They were an educated class of Celts who were religious figures and leaders in the earliest Irish culture. Dance was a very significant part of their religion. These Celtic dances would happen at religious celebrations, like dancing around sacred trees such as oak trees in circular formations, or other special occasions, like weddings.
The druids created something called a feis (pronounced fesh, and feiseanna plural which is pronounced as fesh-enna), which is a showcase for Irish dancing and music.
This was the very beginning of a rich history and the development of Irish dance as we know it today. Feiseanna are still held today wherever Irish dance and music are taught and celebrated, even in the United States.
The druids and Irish dance were deeply interconnected and their influence on Celtic culture continues to this very day.
The Normans’ Influence on Irish Dance
Changes came to Irish dancing in the 12th century. After the arrival of The Normans in 1169, they brought their own dances and culture to Ireland.
The Normans became more Irish than the Irish themselves, as the old saying goes. Their favorite dance was called Carol. A singer was surrounded by a circle of dancers who performed to the melodic notes of the caroller.
The Normans performed this dance in Irish villages and towns especially all around the province of Leinster, their stronghold.
The assimilation of these two cultures melded the druids’ and Normans’ dances together into brand new forms of dance that the world had never seen before. Irish step dancing was evolving.
Evolution of More Formal Dance Steps and Routines
Over the centuries more formal dances started to emerge in Ireland. By the 16th century there were three definitive dances that were often practiced by Irish people.
The Irish Hey or the Irish Hay involved people joining hands in a chain and moving in circles, passing under the arms of others at different points in the chain. This dance evolved into the reels we know today.
The Rinnce Fada (phonetically pronounced as rink-ah fad-ah) is said to have been created in honor of James II of England and Scotland. Remember, he arrived in Ireland with his armies. The people hoped he would restore the rights of Catholics all over Ireland. Unfortunately he lost the Battle of the Boyne in 1690, and the rest is history.
The Rinnce Fada literally means the long dance. A row of men faced a row of women, who joined together one by one as couples starting at one end of the two lines.
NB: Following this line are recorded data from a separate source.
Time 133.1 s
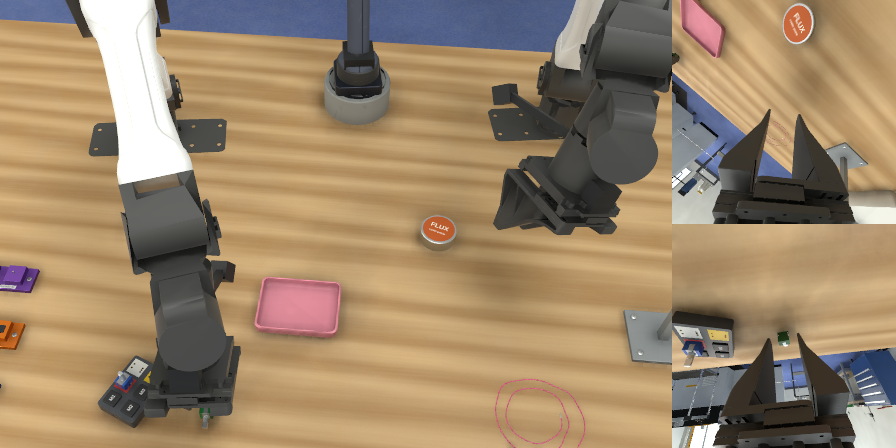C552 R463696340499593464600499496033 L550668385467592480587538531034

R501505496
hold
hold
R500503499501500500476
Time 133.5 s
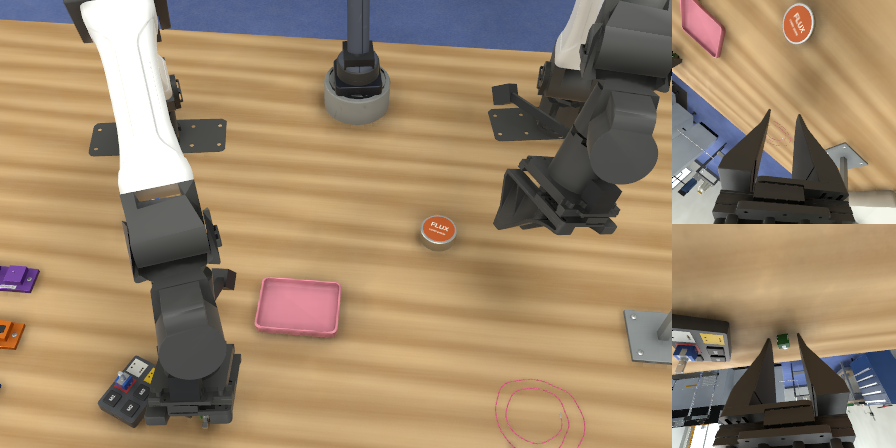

The couple danced together up and down the length of the rows of people, and then the next couple danced.
Was this dance named because the rows of people were very long? Or did it take a long time for all the couples to dance? Probably both reasons are true.
What makes the Rinnce Fada special is that all social classes joined in, when this dance was performed at a social gathering.
The Trenchmore evolved from an old Irish peasant dance.
These dances were still a pretty loose concept at this time, but the dances had started to be categorized, and line dances were gaining traction, forming a basis for future, more evolved versions, like the dances we’d see today.
These original dances started to get a bit more formalized in the 18th century. That’s when the dances we are familiar with in modern times such as set dancing, céilí (social dancing), and sean nós (old style, less formal step dancing) came into the frame.
Here's a list of the different Irish dance styles:
- Traditional Irish Step Dancing - only the legs and feet are used to move as the dancer maintains a stiff upper body.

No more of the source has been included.